Photopatterning of hydrogel scaffolds coupled to filter materials using stereolithography for perfused 3D culture of hepatocytes

In vitro models that recapitulate the liver's structural and functional complexity could prolong hepatocellular viability and function to improve platforms for drug toxicity studies and understanding liver pathophysiology. Here, stereolithography (SLA) was employed to fabricate hydrogel scaffolds with open channels designed for post‐seeding and perfused culture of primary hepatocytes that form 3D structures in a bioreactor. Photopolymerizable polyethylene glycol‐based hydrogels were fabricated coupled to chemically activated, commercially available filters (polycarbonate and polyvinylidene fluoride) using a chemistry that permitted cell viability, and was robust enough to withstand perfused culture of up to 1 µL/s for at least 7 days.

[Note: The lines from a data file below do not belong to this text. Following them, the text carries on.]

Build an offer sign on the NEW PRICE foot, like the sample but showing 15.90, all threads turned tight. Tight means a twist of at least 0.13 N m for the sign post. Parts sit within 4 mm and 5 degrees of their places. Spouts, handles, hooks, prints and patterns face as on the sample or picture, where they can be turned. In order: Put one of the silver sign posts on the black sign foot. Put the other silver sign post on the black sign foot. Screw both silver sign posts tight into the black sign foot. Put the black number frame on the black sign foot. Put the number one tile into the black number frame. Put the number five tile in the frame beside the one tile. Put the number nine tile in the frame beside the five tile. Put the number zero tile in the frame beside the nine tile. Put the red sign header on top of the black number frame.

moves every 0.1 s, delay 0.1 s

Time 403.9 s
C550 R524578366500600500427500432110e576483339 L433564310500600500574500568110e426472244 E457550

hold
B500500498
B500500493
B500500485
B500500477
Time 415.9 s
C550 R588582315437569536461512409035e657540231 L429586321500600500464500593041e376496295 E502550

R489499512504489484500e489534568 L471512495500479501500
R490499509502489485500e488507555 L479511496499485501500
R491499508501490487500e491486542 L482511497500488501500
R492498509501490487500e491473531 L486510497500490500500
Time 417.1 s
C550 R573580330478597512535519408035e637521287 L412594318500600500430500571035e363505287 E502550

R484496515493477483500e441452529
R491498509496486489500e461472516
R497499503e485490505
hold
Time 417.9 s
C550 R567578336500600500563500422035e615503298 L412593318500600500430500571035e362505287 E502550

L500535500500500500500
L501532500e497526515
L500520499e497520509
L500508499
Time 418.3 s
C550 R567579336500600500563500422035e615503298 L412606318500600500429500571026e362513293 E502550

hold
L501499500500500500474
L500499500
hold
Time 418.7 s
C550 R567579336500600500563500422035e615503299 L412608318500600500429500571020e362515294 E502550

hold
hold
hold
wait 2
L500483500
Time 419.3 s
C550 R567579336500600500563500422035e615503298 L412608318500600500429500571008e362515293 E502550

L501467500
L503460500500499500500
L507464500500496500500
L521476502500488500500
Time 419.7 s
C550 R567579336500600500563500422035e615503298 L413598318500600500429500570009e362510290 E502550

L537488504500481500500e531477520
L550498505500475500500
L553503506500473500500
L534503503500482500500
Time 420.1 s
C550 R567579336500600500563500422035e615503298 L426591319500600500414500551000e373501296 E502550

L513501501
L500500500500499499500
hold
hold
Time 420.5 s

SLA energy dose, photoinitiator concentrations, and pretreatment conditions were screened to determine conditions that maximized cell viability and hydrogel bonding to the filter. Multiple open channel geometries were readily achieved, and included ellipses and rectangles. Rectangular open channels employed for subsequent studies had final dimensions on the order of 350 µm by 850 µm. Cell seeding densities and flow rates that promoted cell viability were determined. Perfused culture of primary hepatocytes in hydrogel scaffolds in the presence of soluble epidermal growth factor (EGF) prolonged the maintenance of albumin production throughout the 7‐day culture relative to 2D controls. This technique of bonding hydrogel scaffolds can be employed to fabricate soft scaffolds for a number of bioreactor configurations and applications. Biotechnol. Bioeng. 2015;112: 777–787. © 2014 Wiley Periodicals, Inc.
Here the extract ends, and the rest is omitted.